He shaped the very face of modern comedy with his endearing portrayals of the everyman as the Little Tramp. His life though was anything but comical, as this telling portrait of Charles Chaplin details. Based on ‘My Autobiography’ by Chaplin himself and a more indepth telling by David Robinson in ‘Chaplin – His Life and Art’, the story of Chaplin’s poor and miserable childhood right through to his death in the 1970s is laid out before us.
Chaplin grew up poor in London, the son of a Vaudeville singer. He and his brother worked as children in workhouses to bring in extra money while his mother took in work singing and darning gloves. Around Chaplin’s eighteenth birthday, his mother’s increasingly erratic behaviour led her to an asylum while he and his brother Sidney struggled to make a living as actors.
Charlie went to America on tour and while in Butte, Montana, he was asked to come to California to star in a film for 150 dollars a week (a huge sum back then). Hollywood was in its infancy at this point and Chaplin exploited this as his notoriety grew, finally starting his own studio. His films though suffered what could be looked upon as a form of hereditary insanity as his perfectionism alienated his actors, his friends and his staff. Chaplin would sometimes shoot over two or three hundred takes, striving to get the perfect shot, and this distanced him from a community that churned films out at a rate of two per week.
"You know the worst thing about age? You can’t defend yourself..." |
Meanwhile, Chaplin’s yearning for a childhood sweetheart saw him accompanying numerous young ladies to social settings and marrying a few who consistently managed to take him to the cleaners during quite public divorces.
One great thing about this film is the friendship Chaplin shared with swashbuckling heartthrob of the day Douglas Fairbanks. Not greatly touched upon in other works, here the friendship is examined and used well to play out some quite comical scenes. Director Richard Attenborough obviously has a great feel for Chaplin-esque comedy and even utilises it in the film in obvious homage. It helps tie the era into the Chaplin biography and adds a very welcome and warm affection for Chaplin and his life of extremes.
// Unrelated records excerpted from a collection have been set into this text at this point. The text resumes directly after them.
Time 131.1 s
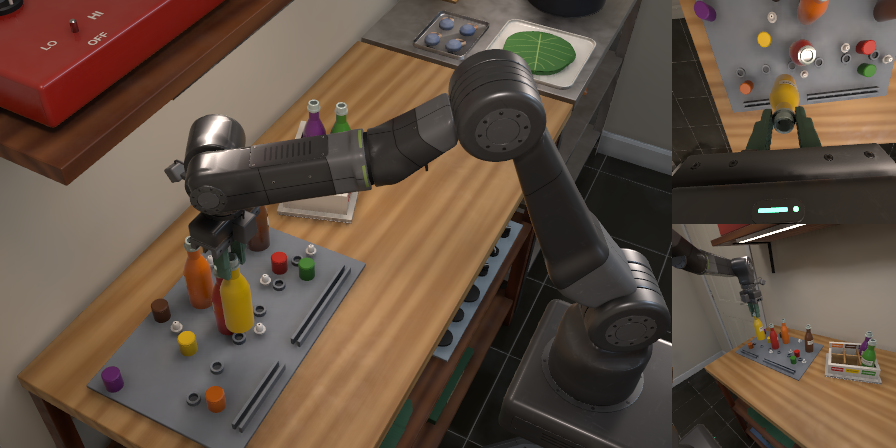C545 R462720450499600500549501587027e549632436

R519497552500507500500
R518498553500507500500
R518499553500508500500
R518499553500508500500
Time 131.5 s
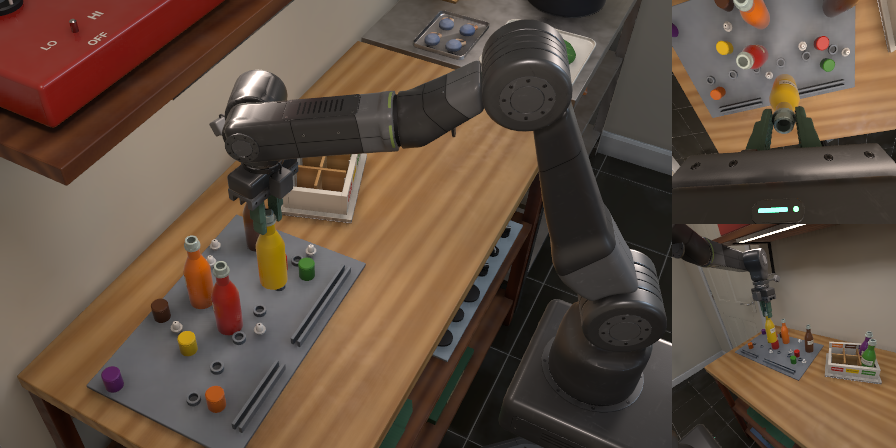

Attenborough even throws in Chaplin markers that any fan will recognise from his films. The characters around him growing up become the blind flower girl from City Lights. His efforts of escape from the workhouses in his youth become comedic chase sequences of Keystone Cops. There are numerous other triggers like this to immerse us in Chaplin’s inspiration and affectations which concentrates the overall film into the titular character. Chaplin’s invention of possibly the most recognised movie star of all time in the Little Tramp is first told in magical mystery and when caught for adding the fanciful details, he explains that the truth is so boring. Then we see what actually happened as Chaplin found the character and Attenborough gives a slight tip of the hat to Chaplin in making it into a comedic sequence that Charlie would have been proud of. Not saying that Chaplin was missing the point, rather that he had the magic he couldn’t see himself in making an everyday action appear funny.
Attenborough’s film is well told with affection for Chaplin and this is evident throughout, even as we witness Charlie suffering the slings and arrows of a community driven against him by ill-informed paranoids. There are things left out though, like the death of Chaplin’s first son and inspiration for one of Chaplin’s best films in The Kid. However, the film is long at 138 minutes and no doubt pieces had to be removed. When considering the length of some of the older films chronicled here, that is huge and Attenborough no doubt had his eye on then clock throughout.
For any fan of Chaplin and his works, this is a must see. Robert Downey Jr.’s performance as Chaplin is razor sharp and while not always looking like Chaplin, his mannerisms have been captured perfectly. Anthony Hopkins also stars as a fictional biographer finalising his book by asking an ancient Chaplin to fill in some blanks in his research. This works effectively to direct the film into the most important areas of Chaplin’s life and Hopkins is, of course, perfect. As a further touch, Attenborough directs Geraldine Chaplin playing her own grandmother in Charlie’s mother. This she does brilliantly too, capturing the dual essences of insanity and rationality of the family matriarch. Attenborough always makes a great film regardless of its content, and here he has created a fitting and stirring tribute to Chaplin and his comedic gift to the world.